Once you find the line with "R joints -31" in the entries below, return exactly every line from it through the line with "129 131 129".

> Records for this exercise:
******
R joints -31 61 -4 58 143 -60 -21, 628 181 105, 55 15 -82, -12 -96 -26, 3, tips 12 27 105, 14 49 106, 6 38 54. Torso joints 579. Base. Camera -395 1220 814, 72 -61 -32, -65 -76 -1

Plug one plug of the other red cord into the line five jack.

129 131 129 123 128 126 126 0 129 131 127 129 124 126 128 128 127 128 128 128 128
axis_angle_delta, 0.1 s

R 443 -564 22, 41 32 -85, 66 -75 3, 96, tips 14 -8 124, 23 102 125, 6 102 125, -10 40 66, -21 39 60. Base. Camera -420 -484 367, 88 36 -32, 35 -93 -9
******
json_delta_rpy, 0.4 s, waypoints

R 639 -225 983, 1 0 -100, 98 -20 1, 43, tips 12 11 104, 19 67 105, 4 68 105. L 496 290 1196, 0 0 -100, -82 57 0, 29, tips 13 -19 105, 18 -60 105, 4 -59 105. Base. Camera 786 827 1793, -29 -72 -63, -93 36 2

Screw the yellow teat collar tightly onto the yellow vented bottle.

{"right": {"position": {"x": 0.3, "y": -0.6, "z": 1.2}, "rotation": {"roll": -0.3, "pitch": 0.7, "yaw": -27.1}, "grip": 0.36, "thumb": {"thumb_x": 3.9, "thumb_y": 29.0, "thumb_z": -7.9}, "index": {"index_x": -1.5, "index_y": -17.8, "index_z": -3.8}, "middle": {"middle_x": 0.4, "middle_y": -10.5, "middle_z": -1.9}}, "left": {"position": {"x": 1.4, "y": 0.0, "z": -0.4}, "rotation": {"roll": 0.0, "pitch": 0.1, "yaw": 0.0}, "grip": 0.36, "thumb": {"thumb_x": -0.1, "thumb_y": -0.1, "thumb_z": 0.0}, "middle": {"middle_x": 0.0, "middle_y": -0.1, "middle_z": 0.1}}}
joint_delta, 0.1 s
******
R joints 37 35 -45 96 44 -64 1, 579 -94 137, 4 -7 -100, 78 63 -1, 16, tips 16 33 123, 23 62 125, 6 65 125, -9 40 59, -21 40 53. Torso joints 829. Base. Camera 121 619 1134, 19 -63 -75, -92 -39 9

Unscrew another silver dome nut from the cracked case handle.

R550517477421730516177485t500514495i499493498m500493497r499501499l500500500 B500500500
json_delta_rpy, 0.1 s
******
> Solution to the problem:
R joints -31 61 -4 58 143 -60 -21, 628 181 105, 55 15 -82, -12 -96 -26, 3, tips 12 27 105, 14 49 106, 6 38 54. Torso joints 579. Base. Camera -395 1220 814, 72 -61 -32, -65 -76 -1

Plug one plug of the other red cord into the line five jack.

129 131 129 123 128 126 126 0 129 131 127 129 124 126 128 128 127 128 128 128 128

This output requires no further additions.